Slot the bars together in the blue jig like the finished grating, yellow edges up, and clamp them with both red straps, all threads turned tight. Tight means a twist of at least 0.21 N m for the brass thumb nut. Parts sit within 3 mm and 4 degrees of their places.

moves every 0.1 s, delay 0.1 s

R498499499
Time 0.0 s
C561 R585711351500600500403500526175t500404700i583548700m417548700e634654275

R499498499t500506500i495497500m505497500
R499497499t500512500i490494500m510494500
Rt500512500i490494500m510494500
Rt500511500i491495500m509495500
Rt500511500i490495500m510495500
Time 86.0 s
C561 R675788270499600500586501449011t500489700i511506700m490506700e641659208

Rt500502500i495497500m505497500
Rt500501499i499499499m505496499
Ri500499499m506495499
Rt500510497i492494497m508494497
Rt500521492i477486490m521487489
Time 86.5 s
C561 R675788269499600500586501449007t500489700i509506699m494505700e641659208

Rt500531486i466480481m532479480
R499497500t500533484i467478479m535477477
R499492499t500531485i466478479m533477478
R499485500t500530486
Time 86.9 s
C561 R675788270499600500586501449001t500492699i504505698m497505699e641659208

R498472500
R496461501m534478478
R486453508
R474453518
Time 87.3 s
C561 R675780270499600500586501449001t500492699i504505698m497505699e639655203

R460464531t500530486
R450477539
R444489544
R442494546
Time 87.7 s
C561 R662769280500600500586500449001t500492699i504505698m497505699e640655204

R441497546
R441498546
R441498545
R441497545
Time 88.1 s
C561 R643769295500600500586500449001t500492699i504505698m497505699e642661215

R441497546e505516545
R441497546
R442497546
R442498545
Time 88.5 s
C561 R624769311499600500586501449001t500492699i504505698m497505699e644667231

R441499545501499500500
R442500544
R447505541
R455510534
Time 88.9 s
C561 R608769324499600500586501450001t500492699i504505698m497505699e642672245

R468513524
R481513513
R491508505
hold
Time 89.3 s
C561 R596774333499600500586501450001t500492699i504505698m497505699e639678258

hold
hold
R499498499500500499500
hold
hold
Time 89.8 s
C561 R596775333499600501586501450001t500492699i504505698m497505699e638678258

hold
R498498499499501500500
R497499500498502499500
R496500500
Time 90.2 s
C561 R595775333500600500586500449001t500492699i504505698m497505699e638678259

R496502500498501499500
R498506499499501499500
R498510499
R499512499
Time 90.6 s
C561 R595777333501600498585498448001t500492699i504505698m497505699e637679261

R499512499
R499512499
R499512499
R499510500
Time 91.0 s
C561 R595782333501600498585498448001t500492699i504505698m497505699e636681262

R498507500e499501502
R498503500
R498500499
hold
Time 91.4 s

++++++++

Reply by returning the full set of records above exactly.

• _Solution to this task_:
Slot the bars together in the blue jig like the finished grating, yellow edges up, and clamp them with both red straps, all threads turned tight. Tight means a twist of at least 0.21 N m for the brass thumb nut. Parts sit within 3 mm and 4 degrees of their places.

moves every 0.1 s, delay 0.1 s

R498499499
Time 0.0 s
C561 R585711351500600500403500526175t500404700i583548700m417548700e634654275

R499498499t500506500i495497500m505497500
R499497499t500512500i490494500m510494500
Rt500512500i490494500m510494500
Rt500511500i491495500m509495500
Rt500511500i490495500m510495500
Time 86.0 s
C561 R675788270499600500586501449011t500489700i511506700m490506700e641659208

Rt500502500i495497500m505497500
Rt500501499i499499499m505496499
Ri500499499m506495499
Rt500510497i492494497m508494497
Rt500521492i477486490m521487489
Time 86.5 s
C561 R675788269499600500586501449007t500489700i509506699m494505700e641659208

Rt500531486i466480481m532479480
R499497500t500533484i467478479m535477477
R499492499t500531485i466478479m533477478
R499485500t500530486
Time 86.9 s
C561 R675788270499600500586501449001t500492699i504505698m497505699e641659208

R498472500
R496461501m534478478
R486453508
R474453518
Time 87.3 s
C561 R675780270499600500586501449001t500492699i504505698m497505699e639655203

R460464531t500530486
R450477539
R444489544
R442494546
Time 87.7 s
C561 R662769280500600500586500449001t500492699i504505698m497505699e640655204

R441497546
R441498546
R441498545
R441497545
Time 88.1 s
C561 R643769295500600500586500449001t500492699i504505698m497505699e642661215

R441497546e505516545
R441497546
R442497546
R442498545
Time 88.5 s
C561 R624769311499600500586501449001t500492699i504505698m497505699e644667231

R441499545501499500500
R442500544
R447505541
R455510534
Time 88.9 s
C561 R608769324499600500586501450001t500492699i504505698m497505699e642672245

R468513524
R481513513
R491508505
hold
Time 89.3 s
C561 R596774333499600500586501450001t500492699i504505698m497505699e639678258

hold
hold
R499498499500500499500
hold
hold
Time 89.8 s
C561 R596775333499600501586501450001t500492699i504505698m497505699e638678258

hold
R498498499499501500500
R497499500498502499500
R496500500
Time 90.2 s
C561 R595775333500600500586500449001t500492699i504505698m497505699e638678259

R496502500498501499500
R498506499499501499500
R498510499
R499512499
Time 90.6 s
C561 R595777333501600498585498448001t500492699i504505698m497505699e637679261

R499512499
R499512499
R499512499
R499510500
Time 91.0 s
C561 R595782333501600498585498448001t500492699i504505698m497505699e636681262

R498507500e499501502
R498503500
R498500499
hold
Time 91.4 s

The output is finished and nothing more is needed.